La frattura rappresenta la perdita di continuità di un segmento osseo conseguente a un evento traumatico.
La diafisi (è la parte situata fra le due estremità) di un osso lungo ha molte funzioni. Le due più importanti consistono nel mantenere le corrispondenti articolazioni, prossimale e distale, nella loro corretta relazione spaziale e nel fornire un attacco per i muscoli che le muovono.
Le articolazioni presentono una grande varietà di strutture, ma hanno in comune caratteristiche essenziali per il loro funzionamento: le strutture capsulo-legamentose e la cartilagine articolare.
Le fratture possono essere extra-articolari e articolari.
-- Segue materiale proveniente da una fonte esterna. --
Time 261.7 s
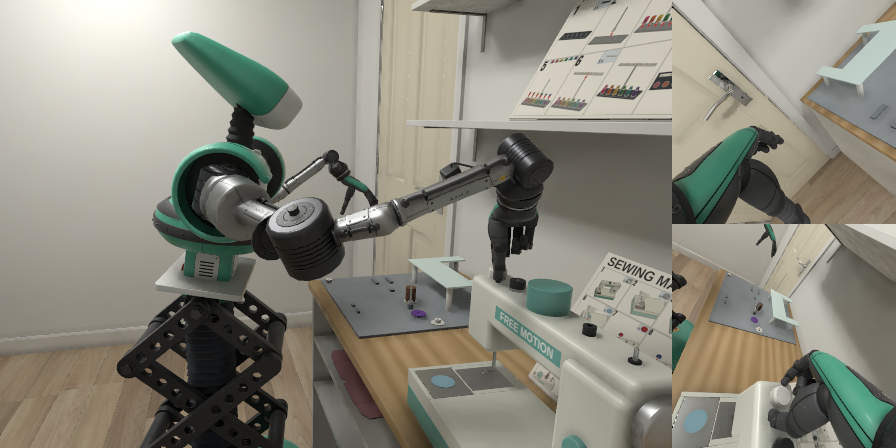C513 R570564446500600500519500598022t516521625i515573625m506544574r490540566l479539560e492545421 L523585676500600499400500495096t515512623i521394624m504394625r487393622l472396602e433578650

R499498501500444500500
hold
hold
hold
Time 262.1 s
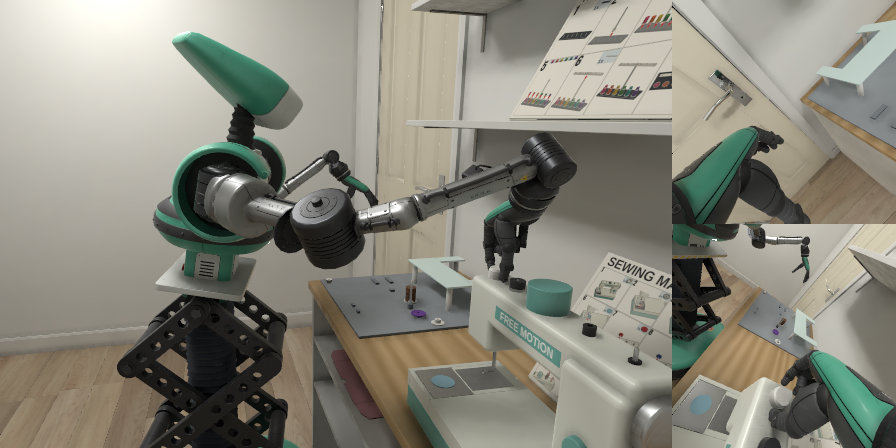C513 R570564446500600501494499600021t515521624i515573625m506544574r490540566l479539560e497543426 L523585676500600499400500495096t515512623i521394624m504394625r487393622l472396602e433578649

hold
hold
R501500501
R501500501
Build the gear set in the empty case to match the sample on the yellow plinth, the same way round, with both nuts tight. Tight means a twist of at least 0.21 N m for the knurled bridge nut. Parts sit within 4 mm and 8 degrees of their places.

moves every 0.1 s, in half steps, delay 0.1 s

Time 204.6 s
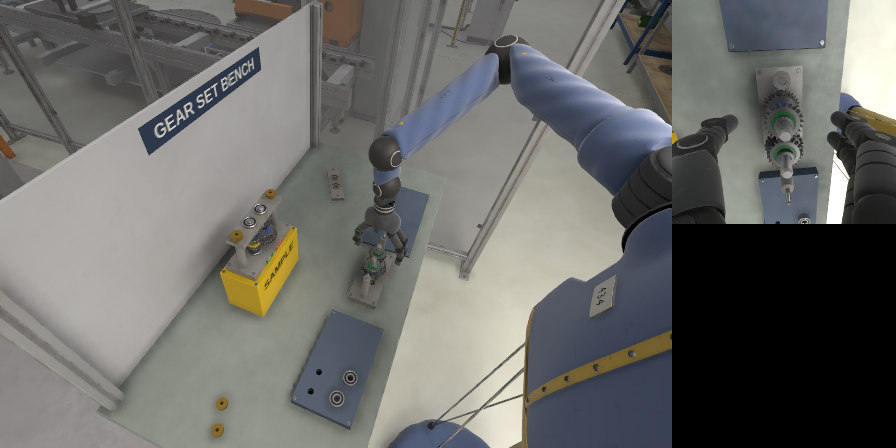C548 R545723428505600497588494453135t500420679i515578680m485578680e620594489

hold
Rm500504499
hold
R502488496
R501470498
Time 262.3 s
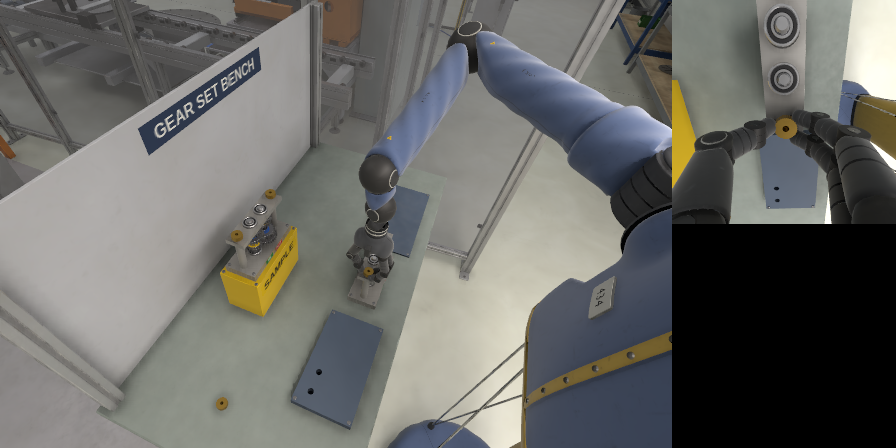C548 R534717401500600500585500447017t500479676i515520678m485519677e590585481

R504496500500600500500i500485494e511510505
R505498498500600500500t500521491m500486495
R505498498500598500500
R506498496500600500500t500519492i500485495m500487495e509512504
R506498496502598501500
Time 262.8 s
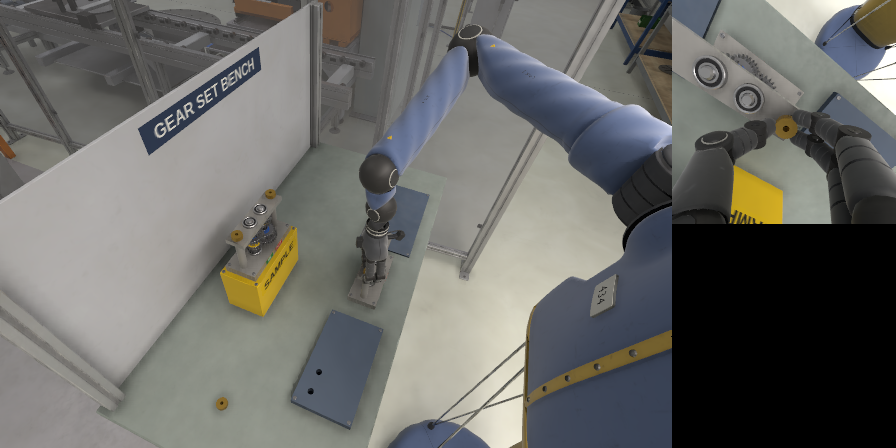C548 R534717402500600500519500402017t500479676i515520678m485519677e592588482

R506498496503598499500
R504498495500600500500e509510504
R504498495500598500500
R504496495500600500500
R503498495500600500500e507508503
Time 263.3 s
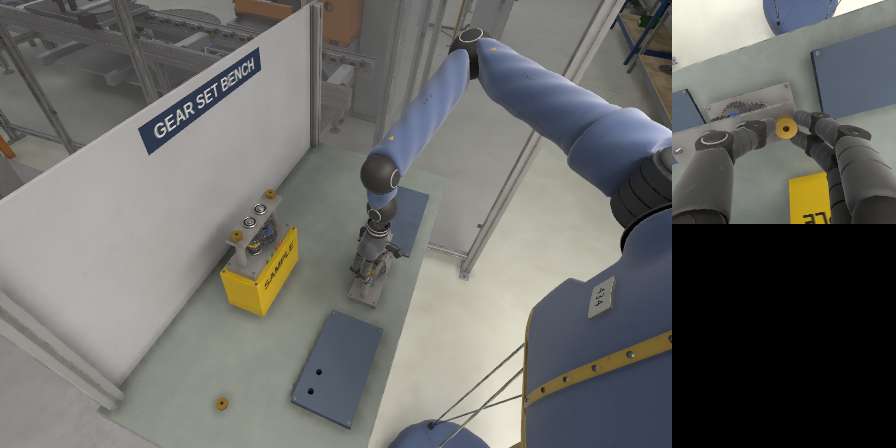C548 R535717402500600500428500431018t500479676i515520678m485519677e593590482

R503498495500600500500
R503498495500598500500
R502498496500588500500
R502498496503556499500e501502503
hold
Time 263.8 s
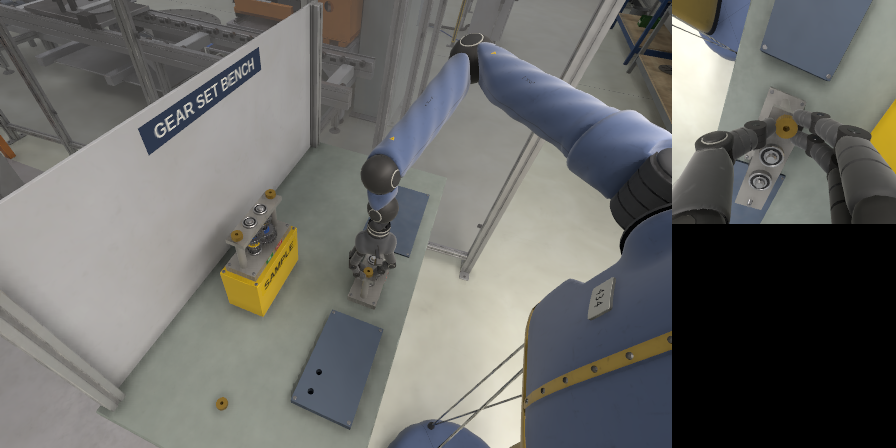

Le prime interessano il solo segmento osseo (fratture diafisarie) senza coinvolgimento della superficie articolare; mentre le seconde coinvolgono le superfici articolari fra due capi ossei con conseguente danno anche della cartilagine.
A seconda della sede e del tipo di frattura l’intervento chirurgico può essere eseguito in anestesia locale, epidurale o plessica.
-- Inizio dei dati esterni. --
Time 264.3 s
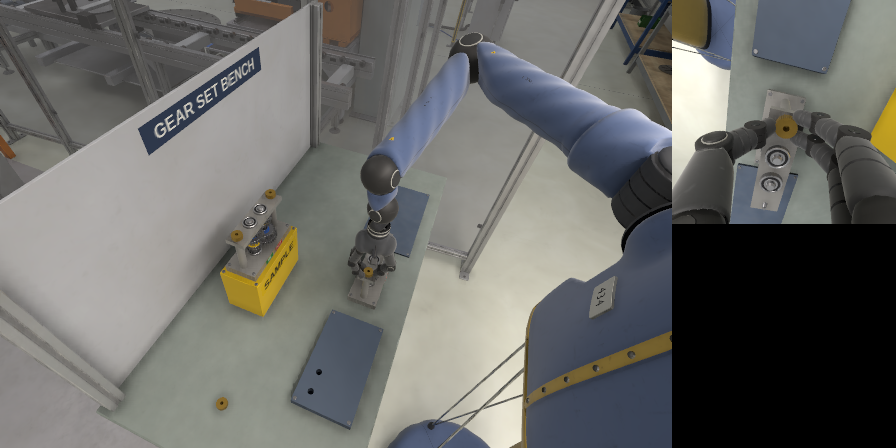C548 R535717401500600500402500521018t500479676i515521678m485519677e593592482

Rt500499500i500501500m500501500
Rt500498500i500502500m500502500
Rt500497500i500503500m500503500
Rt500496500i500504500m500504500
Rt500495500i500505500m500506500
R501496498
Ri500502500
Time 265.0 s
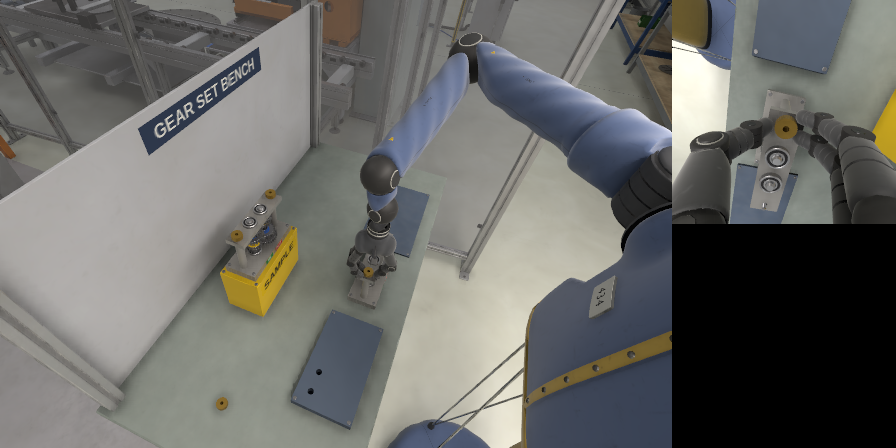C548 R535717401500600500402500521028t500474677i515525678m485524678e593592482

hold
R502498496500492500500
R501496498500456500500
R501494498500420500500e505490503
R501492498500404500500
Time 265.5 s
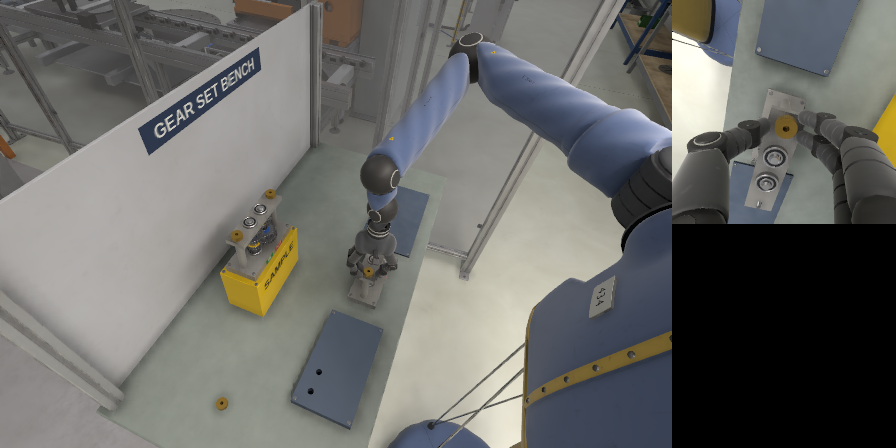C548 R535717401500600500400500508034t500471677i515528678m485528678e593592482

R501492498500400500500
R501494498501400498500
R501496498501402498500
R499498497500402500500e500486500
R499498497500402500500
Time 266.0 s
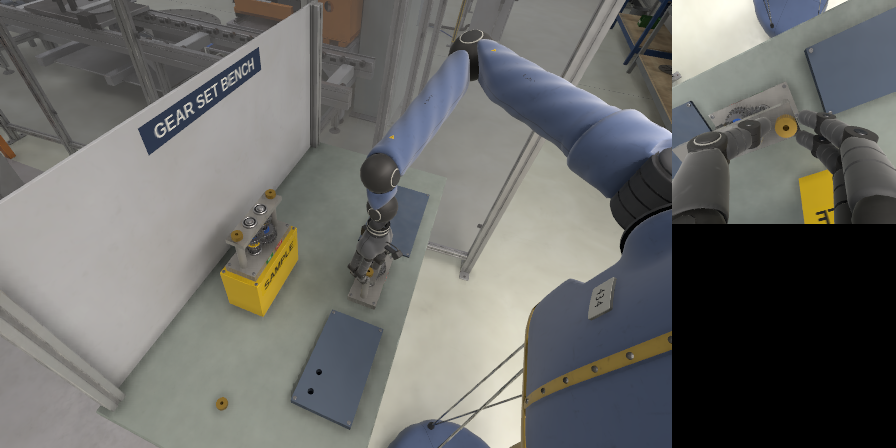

Nel trattamento delle fratture diafisarie, la tecnica di fissazione più frequentemente usate sono il posizionamento dei cosiddetti “mezzi di sintesi”: il chiodo endomidollare, l’osteosintesi con placca e viti e la fissazione esterna.
I chiodi endomidollari sono tutori interni e consentono il carico dell’arto in tempi più rapidi.
Le placche e le viti sono indicate per le fratture diafisarie che si estendono verso la zona metafisarie (cioè verso l’estremo della parte lunga dell’osso) o vicino all’articolazione.
I fissatori esterni sono utilizzati in caso di gravi alterazioni dei tessuti molli (cioè quei tessuti che ricoprono l’osso), come l’infezione o le alterazioni della circolazione sanguigna.
Il trattamento delle fratture articolari prevede l’utilizzo come mezzi di sintesi di placche e/o viti.
La rimozione dei mezzi di sintesi avviene indicativamente dopo 12-18 mesi dal precedente intervento di osteosintesi.
Questo tipo di intervento prevede un’incisione chirurgica sulla precedente ferita e la successiva rimozione di placche, viti, chiodi endomidollari, fili.